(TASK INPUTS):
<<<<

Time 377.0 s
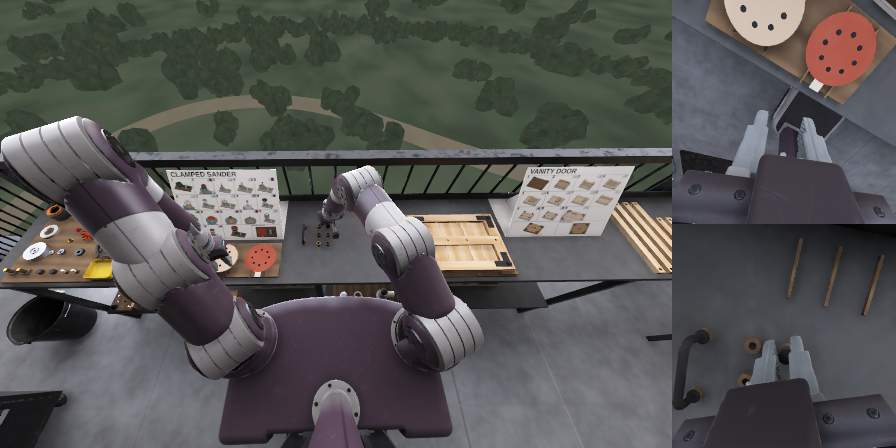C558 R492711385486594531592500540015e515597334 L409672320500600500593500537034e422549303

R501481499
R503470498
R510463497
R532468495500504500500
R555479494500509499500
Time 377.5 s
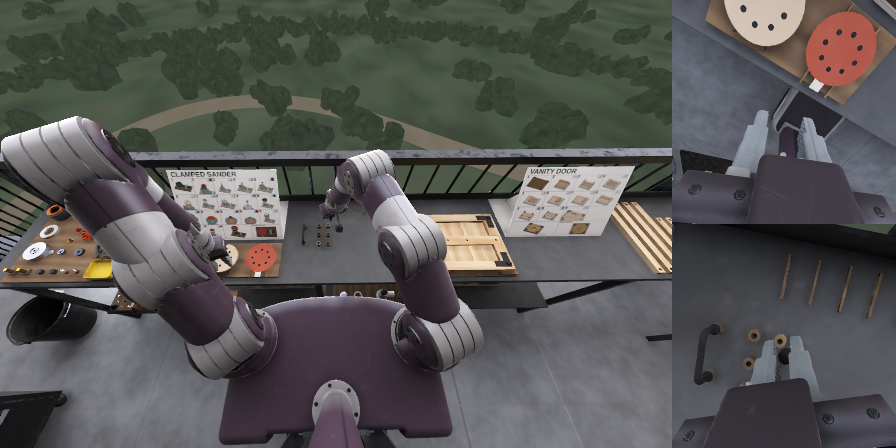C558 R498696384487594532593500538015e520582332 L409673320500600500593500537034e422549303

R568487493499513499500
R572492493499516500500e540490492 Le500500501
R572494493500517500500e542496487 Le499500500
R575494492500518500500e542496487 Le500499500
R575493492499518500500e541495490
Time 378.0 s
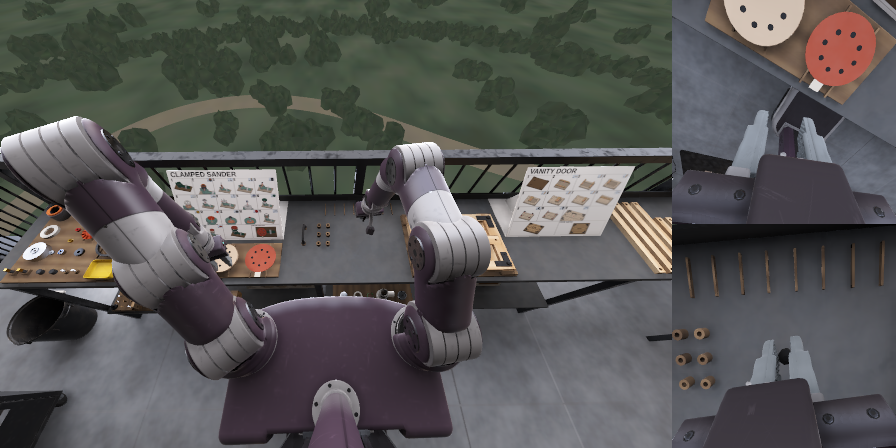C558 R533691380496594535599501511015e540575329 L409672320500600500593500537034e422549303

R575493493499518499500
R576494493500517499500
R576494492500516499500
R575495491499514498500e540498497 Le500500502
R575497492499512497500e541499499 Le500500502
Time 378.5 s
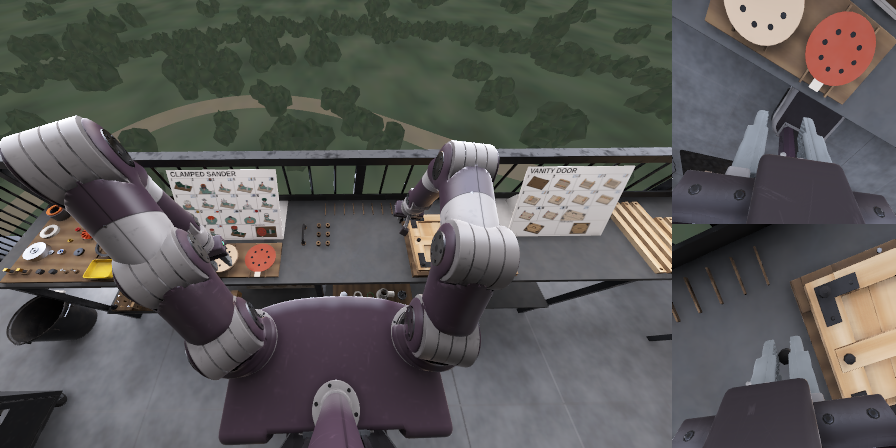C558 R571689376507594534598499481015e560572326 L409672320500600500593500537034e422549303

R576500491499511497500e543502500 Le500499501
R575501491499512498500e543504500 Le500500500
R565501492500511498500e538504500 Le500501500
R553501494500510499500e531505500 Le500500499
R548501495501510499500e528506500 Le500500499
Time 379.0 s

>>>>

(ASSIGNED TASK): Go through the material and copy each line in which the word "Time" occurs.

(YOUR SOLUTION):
Time 377.0 s
Time 377.5 s
Time 378.0 s
Time 378.5 s
Time 379.0 s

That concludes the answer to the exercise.